Deve-se buscar o sentido originário da economia, que se importa com a gestão das carências, acima da economia de mercado. De uma economia da produção material ilimitada, devemos buscar uma economia da produção humana integral que provê o suficiente básico para todos, integrada com os limites dos recursos naturais. Ao contrário, caminharemos para um futuro duvidoso, sabendo que a Terra dá sinais inequívocos de cansaço e mostra limites visíveis em sua sustentabilidade. O jogo não pode ser contra a natureza e sim em parceria integrada com os recursos que nos sustentam!
Que atitudes podem ser adotadas?
Precisamos construir novas possibilidades. Uma nova economia política em nível mundial, um novo sonho coletivo para a humanidade. Um sonho que concretize a realização mínima para cada indivíduo. Esta perspectiva pode ser resumida em seis pontos básicos.
Humanização mínima: todo ser humano deve ter o direito mínimo de persistir na existência. Significa afirmar que deverá poder comer pelo menos uma vez ao dia, morar e ter cuidado básico de sua saúde. 

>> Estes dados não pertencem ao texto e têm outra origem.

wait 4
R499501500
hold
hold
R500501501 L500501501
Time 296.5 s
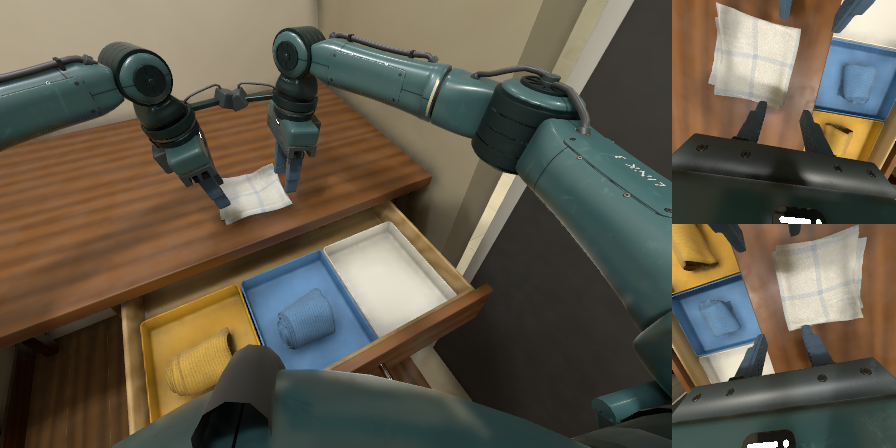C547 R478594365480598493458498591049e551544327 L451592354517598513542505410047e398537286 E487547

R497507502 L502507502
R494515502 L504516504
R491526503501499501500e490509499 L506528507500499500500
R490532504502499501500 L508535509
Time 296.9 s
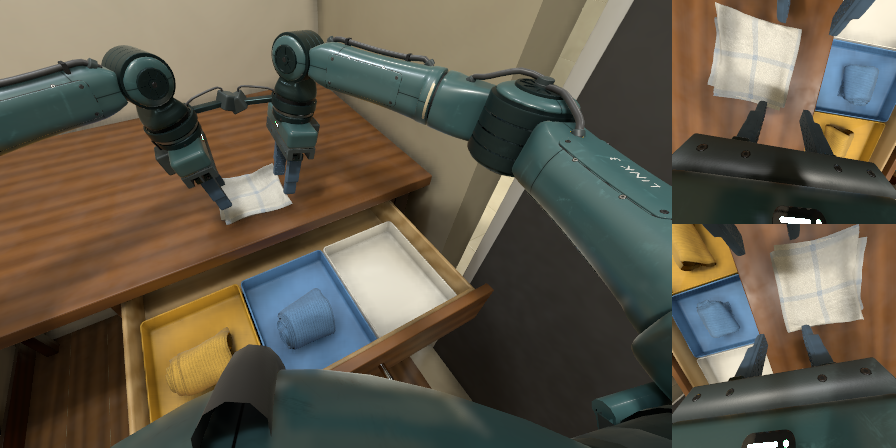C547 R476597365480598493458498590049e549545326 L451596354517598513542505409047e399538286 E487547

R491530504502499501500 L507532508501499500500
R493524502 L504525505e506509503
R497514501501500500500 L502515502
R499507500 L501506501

Cidadania: todos devem se sentir cidadãos da Terra, embora atuem no seu espaço de vida, com respeito à suas raízes culturais. Implica preservar a identidade e a história dos indivíduos, permitindo a participação democrática na pluralidade.

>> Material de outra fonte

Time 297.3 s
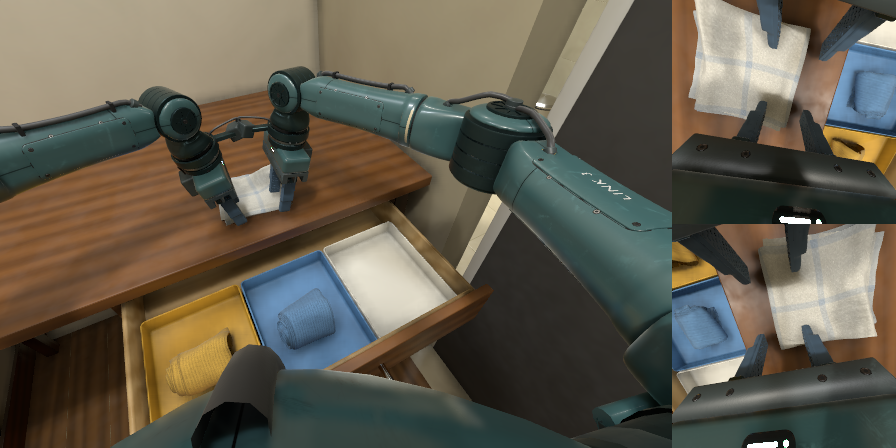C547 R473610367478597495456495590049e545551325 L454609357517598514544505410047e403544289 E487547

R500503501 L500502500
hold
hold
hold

Justiça societária: significa poder usufruir dos benefícios sociais, prevalecendo a correlação entre o que o cidadão contribui e o que, em contrapartida, recebe. Tornar mais concreto e viável o ideal político da igualdade, evocando a solidariedade entre grupos e nações como forma de aliviar a dureza das desigualdades sociais.
Bem-estar humano e ecológico: os melhores projetos, práticas e organizações são aquelas que maximizam não somente a quantidade de bens e serviços, mas principalmente a qualidade da vida humana. É uma nova aliança entre os seres humanos nas relações entre si e estes com a natureza.

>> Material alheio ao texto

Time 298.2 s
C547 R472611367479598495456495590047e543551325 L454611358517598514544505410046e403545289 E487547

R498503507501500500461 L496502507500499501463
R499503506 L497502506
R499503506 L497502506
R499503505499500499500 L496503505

Respeito às diferenças culturais: o ser humano é um ser histórico. Cada indivíduo interpreta, valoriza e sonha a partir das experiências e da realidade acumulada. A riqueza cultural é demonstrada pela diversidade. Cada cultura apresenta uma forma distinta de viver, de festejar, de integrar trabalho e lazer e de transformar a própria realidade.
Reciprocidade e complementaridade: não basta conhecer e reconhecer o outro, o que é externo a nós. Consiste no ato de respeito e aprendizado com os valores dos outros, por meio da troca de experiências e saberes. Nenhum conhecimento ou cultura expressa a totalidade do potencial criativo humano. Por isso um conhecimento tende a completar o outro. Cada cultura representa uma riqueza inestimável com as características da língua, da religião, filosofia de vida, das artes e tradições. Toda essa imensa diversidade não pode ser substituída por um processo de padronização mundial.
O desafio é fazer uma revolução molecular!
A perspectiva de mudança não ocorre com grandes revoluções. Os caminhos são outros. Cada um traz consigo o desafio de fazer a sua revolução. Como cada molécula interage com o meio e garante sua subsistência, assim cada qual deverá operar as mudanças lá onde se encontra e em interação com o meio ao seu alcance.
Cada ser humano representa um feixe imenso de potencialidades. Os sistemas que imperam tentam submeter os cidadãos à passividade e acomodação, sufocando essa potencialidade. Por isso devemos ser criativos, críticos e alternativos nos espaços onde há possibilidade de agir e promover a mudança. 
Nesse processo haverá uma mobilização crescente para um novo paradigma civilizatório, que permitirá a continuação da espécie humana num sentido mais profundo e melhor do que aquele vivido até o momento. Afinal, o desafio é resgatar a essência humana, que antecede todo e qualquer modelo ou sistema de desenvolvimento.
Qual é o seu gesto, atitude ou ação que vai melhorar o mundo?